His story, he began to tell, of his life. The words, slow and faltering at first, then flowing into a stream whose dam has broken, into a torrent of tales. He spoke tales of his pains and sorrows, of his joys and accomplishments, and of course, his failures. He recounted the tales of his youth and many adventures then. Of his loves and his losses, and of his children. Of those he had said goodbye to far too soon and those whose brief touch left an indelible imprint on his soul. He spoke of those that had loved him and those that had betrayed him and laughed at how often they were the same. He wept and he laughed as the stories poured out. The miles and the years and the lifetimes he had experienced, all were told, all revealed.Silently and patiently, the figure listened. An understanding being who had all the time in the world for him, who begged to hear, with his quiet countenance, all he had to tell. So, on he talked, telling the secrets he had never told another soul. He told of the things no man speaks of to another. The secret fears and the unfulfilled desires locked and guarded so deeply within.And deeper, the sun began to slip. And on he talked, till his voice was hoarse from the expense, till there were no more words to speak. And still the figure listened, silently, patiently, till the last word had been summoned forth
The night had stolen in during this time and the man smiled gently on the robed figure in the dark. The telling lifting the weight from his heart, his soul finally at peace. He closed his eyes to the night and slept, his mossy guardian never leaving his side.

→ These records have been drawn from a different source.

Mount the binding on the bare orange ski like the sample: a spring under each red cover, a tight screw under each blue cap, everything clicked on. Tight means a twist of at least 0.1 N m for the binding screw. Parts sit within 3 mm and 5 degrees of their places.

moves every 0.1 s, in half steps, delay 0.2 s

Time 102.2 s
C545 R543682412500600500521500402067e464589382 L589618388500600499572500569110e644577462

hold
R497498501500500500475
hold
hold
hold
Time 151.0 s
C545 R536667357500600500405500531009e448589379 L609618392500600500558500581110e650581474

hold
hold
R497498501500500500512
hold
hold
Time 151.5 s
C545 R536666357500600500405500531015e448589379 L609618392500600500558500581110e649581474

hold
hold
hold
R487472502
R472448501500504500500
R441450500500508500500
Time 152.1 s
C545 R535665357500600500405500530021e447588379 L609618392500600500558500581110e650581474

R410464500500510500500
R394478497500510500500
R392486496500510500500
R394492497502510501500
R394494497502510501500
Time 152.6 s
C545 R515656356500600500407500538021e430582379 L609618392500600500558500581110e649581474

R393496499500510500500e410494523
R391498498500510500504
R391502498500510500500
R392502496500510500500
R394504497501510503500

She broke into the clearing, eyes full of wonder at what she saw there. She began to snap pictures of all that was about her, the sparkling little waterfall, the trees with their drapes of feather moss, the birthing blooms of Spring. This was the kind of place that dreams were made of, that held the promise of fairy dances and midnight rites, of the ancient gods and a time where nothing was beyond belief.A shadow fleeted off to her side, catching her attention. A small gasp escaped her lips as she spied the partial circle of moss covered figures. She began to snap pictures of them rapidly, from every angle. Worshipers frozen in time, the wise ones of the woods, guardians of the forest. They looked so real, she thought, as she set her pack down on the ground. “I’ll bet you all have such stories to tell!” She pulled her notebook and pen from her pack and sat down. She closed her eyes for a moment, breathed in the forest, and listened till the first soft whisper slipped into her ear. “Yes! Oh Yes!” she exclaimed, opened her book and began to write.